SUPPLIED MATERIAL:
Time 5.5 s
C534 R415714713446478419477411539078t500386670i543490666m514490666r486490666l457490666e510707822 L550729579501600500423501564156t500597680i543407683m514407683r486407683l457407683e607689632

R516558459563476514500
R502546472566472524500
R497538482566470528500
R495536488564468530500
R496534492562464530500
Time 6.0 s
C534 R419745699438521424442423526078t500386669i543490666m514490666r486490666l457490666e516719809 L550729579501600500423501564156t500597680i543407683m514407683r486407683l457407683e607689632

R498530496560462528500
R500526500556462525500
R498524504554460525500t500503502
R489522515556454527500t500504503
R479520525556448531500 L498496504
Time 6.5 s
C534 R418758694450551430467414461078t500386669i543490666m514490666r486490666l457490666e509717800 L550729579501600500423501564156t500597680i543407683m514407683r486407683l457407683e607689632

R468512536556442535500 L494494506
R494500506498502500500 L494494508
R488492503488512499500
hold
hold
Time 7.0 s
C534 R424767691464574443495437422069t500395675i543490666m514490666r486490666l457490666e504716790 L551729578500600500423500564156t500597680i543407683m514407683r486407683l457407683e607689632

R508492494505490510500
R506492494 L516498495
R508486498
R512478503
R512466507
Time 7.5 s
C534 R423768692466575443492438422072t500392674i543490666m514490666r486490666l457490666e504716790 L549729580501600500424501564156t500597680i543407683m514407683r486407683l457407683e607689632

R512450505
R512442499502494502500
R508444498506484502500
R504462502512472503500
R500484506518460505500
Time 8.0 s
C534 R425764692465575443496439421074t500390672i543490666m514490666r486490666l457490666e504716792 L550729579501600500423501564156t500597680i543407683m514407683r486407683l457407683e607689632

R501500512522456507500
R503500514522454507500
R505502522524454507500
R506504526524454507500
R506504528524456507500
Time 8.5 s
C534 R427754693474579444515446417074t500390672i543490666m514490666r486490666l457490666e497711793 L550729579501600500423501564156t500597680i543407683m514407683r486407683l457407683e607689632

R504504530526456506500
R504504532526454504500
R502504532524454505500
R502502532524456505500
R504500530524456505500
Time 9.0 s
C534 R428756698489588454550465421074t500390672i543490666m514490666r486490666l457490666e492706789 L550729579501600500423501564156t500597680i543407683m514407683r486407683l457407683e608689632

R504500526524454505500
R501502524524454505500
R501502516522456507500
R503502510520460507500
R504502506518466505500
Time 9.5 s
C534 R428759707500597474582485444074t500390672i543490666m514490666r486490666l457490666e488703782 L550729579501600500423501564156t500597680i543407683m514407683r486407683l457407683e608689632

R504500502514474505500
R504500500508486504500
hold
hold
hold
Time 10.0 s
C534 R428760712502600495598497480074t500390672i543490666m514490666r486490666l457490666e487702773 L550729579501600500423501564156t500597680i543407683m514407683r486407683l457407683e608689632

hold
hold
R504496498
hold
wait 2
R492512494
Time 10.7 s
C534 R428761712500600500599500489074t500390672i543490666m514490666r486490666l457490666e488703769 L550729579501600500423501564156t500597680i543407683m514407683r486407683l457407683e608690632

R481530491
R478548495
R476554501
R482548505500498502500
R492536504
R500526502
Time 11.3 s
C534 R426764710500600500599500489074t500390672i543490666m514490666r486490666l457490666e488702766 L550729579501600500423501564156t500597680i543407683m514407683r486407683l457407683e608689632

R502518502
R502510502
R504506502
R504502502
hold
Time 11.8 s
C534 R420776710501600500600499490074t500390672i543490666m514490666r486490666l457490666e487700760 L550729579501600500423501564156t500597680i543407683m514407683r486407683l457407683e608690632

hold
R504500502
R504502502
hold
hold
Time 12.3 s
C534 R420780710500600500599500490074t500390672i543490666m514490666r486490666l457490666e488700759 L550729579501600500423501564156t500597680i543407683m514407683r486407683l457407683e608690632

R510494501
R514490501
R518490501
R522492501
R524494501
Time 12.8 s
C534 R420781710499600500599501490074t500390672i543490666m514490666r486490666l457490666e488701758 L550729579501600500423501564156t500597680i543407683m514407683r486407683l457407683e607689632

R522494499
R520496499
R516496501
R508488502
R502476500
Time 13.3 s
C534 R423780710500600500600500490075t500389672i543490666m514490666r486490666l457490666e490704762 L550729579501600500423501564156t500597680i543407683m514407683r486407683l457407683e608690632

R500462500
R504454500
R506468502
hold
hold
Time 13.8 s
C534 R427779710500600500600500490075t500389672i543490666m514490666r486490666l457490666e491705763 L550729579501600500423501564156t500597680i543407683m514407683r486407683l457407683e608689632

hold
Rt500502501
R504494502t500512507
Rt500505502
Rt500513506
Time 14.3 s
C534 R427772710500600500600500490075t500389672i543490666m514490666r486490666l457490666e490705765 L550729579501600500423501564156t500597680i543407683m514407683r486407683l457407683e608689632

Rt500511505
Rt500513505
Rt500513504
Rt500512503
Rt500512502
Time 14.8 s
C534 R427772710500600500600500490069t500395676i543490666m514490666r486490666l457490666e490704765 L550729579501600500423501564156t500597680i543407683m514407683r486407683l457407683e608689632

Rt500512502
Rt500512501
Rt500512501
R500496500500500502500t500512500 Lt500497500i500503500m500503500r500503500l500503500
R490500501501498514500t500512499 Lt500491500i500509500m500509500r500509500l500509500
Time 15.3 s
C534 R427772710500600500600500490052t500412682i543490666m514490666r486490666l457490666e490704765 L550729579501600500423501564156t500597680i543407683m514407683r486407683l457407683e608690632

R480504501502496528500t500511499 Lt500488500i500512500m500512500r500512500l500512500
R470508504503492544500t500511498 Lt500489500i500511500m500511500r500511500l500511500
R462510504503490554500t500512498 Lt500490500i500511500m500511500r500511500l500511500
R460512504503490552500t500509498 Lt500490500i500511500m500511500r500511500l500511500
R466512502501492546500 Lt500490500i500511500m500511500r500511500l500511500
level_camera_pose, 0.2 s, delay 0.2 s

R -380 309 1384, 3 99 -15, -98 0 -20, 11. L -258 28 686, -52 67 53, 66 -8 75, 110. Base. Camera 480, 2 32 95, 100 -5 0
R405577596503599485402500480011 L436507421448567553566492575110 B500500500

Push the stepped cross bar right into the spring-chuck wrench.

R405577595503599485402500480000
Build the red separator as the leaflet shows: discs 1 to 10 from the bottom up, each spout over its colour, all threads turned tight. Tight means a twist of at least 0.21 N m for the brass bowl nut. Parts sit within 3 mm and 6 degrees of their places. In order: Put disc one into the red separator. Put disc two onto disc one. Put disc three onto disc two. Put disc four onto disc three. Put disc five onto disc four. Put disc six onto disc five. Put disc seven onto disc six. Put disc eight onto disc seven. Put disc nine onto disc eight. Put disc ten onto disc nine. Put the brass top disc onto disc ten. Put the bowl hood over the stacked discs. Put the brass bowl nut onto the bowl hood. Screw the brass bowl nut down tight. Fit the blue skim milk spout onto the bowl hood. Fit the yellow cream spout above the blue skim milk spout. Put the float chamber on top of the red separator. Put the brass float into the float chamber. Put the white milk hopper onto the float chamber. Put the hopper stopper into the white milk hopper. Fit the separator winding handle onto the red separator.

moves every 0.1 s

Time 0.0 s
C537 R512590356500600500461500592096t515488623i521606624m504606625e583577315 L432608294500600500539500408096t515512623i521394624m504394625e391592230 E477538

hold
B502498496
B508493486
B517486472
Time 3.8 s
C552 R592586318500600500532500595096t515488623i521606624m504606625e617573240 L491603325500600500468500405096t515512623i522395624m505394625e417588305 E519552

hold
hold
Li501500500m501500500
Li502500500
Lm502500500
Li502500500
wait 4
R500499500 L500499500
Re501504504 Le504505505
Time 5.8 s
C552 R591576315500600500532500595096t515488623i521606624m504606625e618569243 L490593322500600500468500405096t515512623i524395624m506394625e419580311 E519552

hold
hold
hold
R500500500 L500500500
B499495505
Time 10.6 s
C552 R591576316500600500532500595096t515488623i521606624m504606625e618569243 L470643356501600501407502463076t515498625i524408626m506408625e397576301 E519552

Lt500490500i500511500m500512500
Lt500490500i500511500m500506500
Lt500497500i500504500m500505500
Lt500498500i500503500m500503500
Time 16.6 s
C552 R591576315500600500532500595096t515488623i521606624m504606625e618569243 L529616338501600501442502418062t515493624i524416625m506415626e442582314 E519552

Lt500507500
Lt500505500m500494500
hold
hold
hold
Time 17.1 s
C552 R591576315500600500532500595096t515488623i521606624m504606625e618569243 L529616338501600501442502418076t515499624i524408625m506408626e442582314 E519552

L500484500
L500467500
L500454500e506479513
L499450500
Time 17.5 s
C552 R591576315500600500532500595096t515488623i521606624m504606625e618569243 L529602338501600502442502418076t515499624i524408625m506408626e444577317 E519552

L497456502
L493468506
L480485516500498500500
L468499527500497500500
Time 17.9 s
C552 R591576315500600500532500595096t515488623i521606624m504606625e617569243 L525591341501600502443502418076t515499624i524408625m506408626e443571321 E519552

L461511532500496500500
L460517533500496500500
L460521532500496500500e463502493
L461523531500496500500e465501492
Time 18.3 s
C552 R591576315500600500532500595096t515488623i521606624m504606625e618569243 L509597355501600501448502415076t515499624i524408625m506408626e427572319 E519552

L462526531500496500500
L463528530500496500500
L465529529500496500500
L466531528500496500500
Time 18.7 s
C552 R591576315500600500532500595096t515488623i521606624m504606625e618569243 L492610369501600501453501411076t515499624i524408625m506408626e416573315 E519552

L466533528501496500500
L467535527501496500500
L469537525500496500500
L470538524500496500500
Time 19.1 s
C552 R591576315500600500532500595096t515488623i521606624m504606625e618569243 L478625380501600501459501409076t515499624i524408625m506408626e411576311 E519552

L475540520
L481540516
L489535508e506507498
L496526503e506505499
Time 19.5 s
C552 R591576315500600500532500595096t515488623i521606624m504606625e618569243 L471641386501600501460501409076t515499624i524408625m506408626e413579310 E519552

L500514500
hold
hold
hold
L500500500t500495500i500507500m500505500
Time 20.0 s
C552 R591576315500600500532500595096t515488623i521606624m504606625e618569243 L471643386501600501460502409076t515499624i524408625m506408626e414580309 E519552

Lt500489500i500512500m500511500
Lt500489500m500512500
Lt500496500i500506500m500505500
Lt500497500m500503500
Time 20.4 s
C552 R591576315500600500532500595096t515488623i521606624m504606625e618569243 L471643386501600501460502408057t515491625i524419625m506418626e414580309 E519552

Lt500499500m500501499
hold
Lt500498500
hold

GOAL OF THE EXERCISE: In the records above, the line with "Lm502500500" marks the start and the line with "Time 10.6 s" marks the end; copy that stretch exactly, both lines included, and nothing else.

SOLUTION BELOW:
Lm502500500
Li502500500
wait 4
R500499500 L500499500
Re501504504 Le504505505
Time 5.8 s
C552 R591576315500600500532500595096t515488623i521606624m504606625e618569243 L490593322500600500468500405096t515512623i524395624m506394625e419580311 E519552

hold
hold
hold
R500500500 L500500500
B499495505
Time 10.6 s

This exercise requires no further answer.